Игорь не понимал, как можно ненавидеть людей заранее, совсем незнакомых… Просто потому, что у них другой цвет кожи или еще что-то не так по мнению руководителей Рейха. Опять обвел взглядом общежитие, шумное, полное веселых парней, казавшихся совсем нормальными. Почти. Вспомнил школу, узкоглазого хитрющего бурята Вована, которому не было равных в чтении звериных следов. Как сказал Старик об этом потомственном охотнике, наследственность в задницу не спрячешь. А здоровенный, посильнее этого Тохи, Вахтанг, так и не выучивший толком язык своего отца, но знающий немало красивых грузинских песен… И Алиса. Ой, зачем только вспомнил?! Молодая нигерийка, дочь африканских туристов, укрывшихся когда-то вместе с другими экскурсантами на Боровицкой, давно уже кружила голову курсантам, будто специально проходя мимо остолбеневших парней, встряхивая копной курчавых волос на изящной шее! Полис был битком набит людьми разного цвета кожи, а здесь… Игорь почувствовал, как внутри закипает волна протеста, он понял: можно ненавидеть людей, не зная их. Уже заранее ненавидел… Но не за то, какими они родились. За то, какими они стали!
***
Катя опять обернулась, выискивая глазами «хвост». Не утерпела. Конечно, он никуда не делся… невзрачный мужичок в камуфляжных штанах и серой рубашке. Стоит, ковыряется ботинком в выбоине пола. У ног брезентовая сумка цвета хаки. Этакий скучающий добропорядочный бюргер, прибывший прикупить кое-чего и ожидающий свою супругу. Неприметный – Катя бы его и не заметила, если бы не Федор. Это Федя своим наметанным взглядом контрразведчика углядел его на предыдущей станции. Причем в тот момент, когда они были почти уверены, что оторвались, и собирались сесть на Новослободской на дрезину в сторону Киевской. Пришлось срочно изображать, что по неопытности перепутали направление. Даже демонстративно поругались, обвинив друг друга в невнимательности. Театр удался на славу, и, несмотря на то, что зевак собралось человек десять, игралось это все только для одного – самого главного, пристроившегося на «галерке» за спинами ликующих зрителей, кидавших веселые взгляды на актеров.
И вот теперь на Проспекте Мира опять… Как он тут оказался так быстро – ведь в дрезине его не было? Катя обреченно посмотрела на Шматкова. Федя бережно обнял подругу: мол, не боись, прорвемся.

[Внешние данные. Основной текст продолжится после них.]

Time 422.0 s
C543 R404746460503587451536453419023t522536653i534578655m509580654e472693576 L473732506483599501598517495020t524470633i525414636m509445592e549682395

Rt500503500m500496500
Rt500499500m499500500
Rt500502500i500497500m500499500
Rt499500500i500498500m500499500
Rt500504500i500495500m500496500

Станция – базар кишела людьми. Такого количества народа торгующего и торгующегося не было нигде. Конечно, обмен и продажа товара велись на каждой из станций, где более или менее установилась цивилизация, но этот был чем-то особенным. Наверное, такими и были рынки во времена жизни людей на поверхности. Гомон продавцов, расхваливающих свой товар, толпы покупателей и праздношатающихся граждан со всех окраин метро. Кого тут только не встретишь: крепкие мужики с ВДНХ в телогрейках, бойко торговавшие чаем; парни с Кузнецкого в робах и комбинезонах, деловито раскладывающие на прилавках новенькое, еще в смазке, оружие. Но в привилегированном положении торговцы Ганзы: хорошо одетые, иногда даже в стильных классических костюмах с галстуками, с непременными верзилами-охранниками за спиной. На лучших местах в центре станции. После недолгого раздумья именно туда и направился Федор, таща за собой, словно развевающийся флаг, ничего не понимающую и не поспевающую за ним Катю. Уже на ходу он достал из внутреннего кармана паспорта с Серпуховской (очень удачное решение, станция-сателлит Ганзы, вроде и не граждане, что затрудняет проверку подлинности, но большой брат в обиду свою младшенькую не даст), и, выставив их перед собой, как будто билеты в рай, подскочил к невысокому господину, стоявшему в окружении крепких парней в камуфляже.